PDF Merger Tools Compared: 7 Options Tested

By FileConvertLab

Published: | Updated:

Side-by-side comparison of PDF merger tools showing features and limits
Comparison chart of PDF merger tools with ratings for file limits, batch processing, and pricing

Most "PDF merger comparison" articles rank their own tool first and describe competitors as vague categories. This one names names. We tested seven PDF merge tools — uploaded real files, hit the limits, and recorded what actually happened. Below are the results.

Quick Verdict: Best For Each Use Case

Use CaseBest PickWhy
Best open-source desktopPDFsam BasicNo limits, no ads, offline, open-source
Best fully free onlinePDF24No file size cap, no daily limit, ad-supported
Best for enterpriseAdobe Acrobat ProFull PDF editing suite, industry standard
Best batch merging onlinePDF24 / CloudConvertBoth accepted 100 files in testing
Cleanest UISmallpdfPolished design, but strict free limits

The Tools We Tested

Smallpdf

Smallpdf has one of the best-designed interfaces in the category. Drag-and-drop works smoothly, the page preview is instant, and reordering pages feels natural. The problem is the free tier: you get 2 operations per day and a 15 MB file size limit. Batch merging (multiple files at once) is locked behind the Pro plan. If you only need to merge a couple of small PDFs once a week, Smallpdf is a pleasant experience. For anything more, the limits hit fast.
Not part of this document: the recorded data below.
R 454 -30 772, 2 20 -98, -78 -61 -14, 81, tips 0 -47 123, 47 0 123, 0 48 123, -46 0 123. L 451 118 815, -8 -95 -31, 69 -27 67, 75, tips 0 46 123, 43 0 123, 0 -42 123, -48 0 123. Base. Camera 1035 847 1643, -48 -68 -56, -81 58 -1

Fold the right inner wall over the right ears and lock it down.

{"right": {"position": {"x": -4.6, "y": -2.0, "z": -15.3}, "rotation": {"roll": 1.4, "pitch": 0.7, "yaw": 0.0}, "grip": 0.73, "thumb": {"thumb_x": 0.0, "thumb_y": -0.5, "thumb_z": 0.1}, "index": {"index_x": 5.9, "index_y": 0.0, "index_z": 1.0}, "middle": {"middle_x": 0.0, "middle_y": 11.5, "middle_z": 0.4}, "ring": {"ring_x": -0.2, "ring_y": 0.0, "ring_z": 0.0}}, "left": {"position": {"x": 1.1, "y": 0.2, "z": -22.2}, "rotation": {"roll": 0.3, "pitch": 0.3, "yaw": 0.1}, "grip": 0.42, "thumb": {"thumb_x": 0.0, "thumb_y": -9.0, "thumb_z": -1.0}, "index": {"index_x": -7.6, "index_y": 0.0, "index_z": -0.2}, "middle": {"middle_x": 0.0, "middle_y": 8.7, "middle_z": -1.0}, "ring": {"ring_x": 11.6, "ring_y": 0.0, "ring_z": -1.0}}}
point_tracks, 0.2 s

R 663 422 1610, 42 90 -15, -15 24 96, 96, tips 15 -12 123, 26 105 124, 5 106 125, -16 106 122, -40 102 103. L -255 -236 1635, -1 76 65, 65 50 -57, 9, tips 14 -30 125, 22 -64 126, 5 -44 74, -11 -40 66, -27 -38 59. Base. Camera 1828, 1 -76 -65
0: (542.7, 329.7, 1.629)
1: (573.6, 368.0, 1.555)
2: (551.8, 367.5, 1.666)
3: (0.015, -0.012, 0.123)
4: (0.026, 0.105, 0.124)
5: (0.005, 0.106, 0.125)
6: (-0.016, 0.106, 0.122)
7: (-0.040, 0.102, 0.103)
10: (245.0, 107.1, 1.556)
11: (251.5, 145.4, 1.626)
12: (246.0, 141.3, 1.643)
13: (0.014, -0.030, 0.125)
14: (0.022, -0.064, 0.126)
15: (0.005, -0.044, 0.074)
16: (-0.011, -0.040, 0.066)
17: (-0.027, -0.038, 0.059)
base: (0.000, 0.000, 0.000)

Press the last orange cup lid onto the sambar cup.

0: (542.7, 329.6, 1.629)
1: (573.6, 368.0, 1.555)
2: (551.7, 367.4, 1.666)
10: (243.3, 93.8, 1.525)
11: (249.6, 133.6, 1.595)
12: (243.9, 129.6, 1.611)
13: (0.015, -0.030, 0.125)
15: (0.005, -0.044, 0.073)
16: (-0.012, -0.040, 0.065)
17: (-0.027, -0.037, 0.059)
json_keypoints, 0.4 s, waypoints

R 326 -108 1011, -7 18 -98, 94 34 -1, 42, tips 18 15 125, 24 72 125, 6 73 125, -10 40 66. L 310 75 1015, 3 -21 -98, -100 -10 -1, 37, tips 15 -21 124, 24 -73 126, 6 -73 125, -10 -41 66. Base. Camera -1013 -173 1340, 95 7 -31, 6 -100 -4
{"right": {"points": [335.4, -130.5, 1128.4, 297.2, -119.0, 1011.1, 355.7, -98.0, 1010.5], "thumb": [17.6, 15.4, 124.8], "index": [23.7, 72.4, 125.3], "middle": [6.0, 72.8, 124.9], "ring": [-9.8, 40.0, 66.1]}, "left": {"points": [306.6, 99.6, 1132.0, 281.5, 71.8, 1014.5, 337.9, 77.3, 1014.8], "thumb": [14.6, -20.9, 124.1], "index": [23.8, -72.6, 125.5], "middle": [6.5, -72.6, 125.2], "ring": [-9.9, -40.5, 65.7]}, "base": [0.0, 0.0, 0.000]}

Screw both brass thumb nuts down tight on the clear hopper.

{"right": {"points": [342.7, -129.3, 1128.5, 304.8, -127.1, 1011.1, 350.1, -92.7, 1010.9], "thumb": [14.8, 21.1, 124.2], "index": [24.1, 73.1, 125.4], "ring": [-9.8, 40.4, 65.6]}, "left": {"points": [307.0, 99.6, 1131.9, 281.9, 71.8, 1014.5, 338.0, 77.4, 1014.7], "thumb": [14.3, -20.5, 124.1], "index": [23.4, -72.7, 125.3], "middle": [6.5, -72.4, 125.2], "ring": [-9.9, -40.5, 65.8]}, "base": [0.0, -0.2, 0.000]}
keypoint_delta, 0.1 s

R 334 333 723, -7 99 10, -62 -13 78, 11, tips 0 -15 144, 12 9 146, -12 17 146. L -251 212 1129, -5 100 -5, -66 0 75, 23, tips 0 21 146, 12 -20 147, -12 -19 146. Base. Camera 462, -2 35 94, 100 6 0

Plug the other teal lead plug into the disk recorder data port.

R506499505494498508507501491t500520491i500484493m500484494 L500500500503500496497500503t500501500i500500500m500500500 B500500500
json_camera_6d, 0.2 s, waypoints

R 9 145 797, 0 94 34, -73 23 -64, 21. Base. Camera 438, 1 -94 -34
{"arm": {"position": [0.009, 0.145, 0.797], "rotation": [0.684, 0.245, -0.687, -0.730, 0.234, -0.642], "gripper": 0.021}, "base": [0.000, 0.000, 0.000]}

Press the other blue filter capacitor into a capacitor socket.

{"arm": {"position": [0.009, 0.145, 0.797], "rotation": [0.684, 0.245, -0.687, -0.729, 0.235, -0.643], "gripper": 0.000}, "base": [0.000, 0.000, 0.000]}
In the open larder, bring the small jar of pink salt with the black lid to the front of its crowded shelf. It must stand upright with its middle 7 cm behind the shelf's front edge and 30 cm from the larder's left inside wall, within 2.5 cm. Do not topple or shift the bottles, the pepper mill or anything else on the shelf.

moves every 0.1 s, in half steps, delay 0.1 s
  • File size limit: 15 MB (free), higher on Pro
  • Daily limit: 2 operations/day (free)
  • Batch: Pro only
  • Registration: Not required for free tier
  • Price: Pro from ~$9/month

iLovePDF

iLovePDF is popular and feature-rich, but the free tier is more restrictive than it looks. In our testing, files under 3 MB worked fine, but larger files were rejected. The free plan limits you to 1 file per task (so no batch merging), and page limits kicked in around 800–1600 pages depending on the document. The paid Premium plan removes these restrictions. iLovePDF is adequate for quick single-file merges if your files are small.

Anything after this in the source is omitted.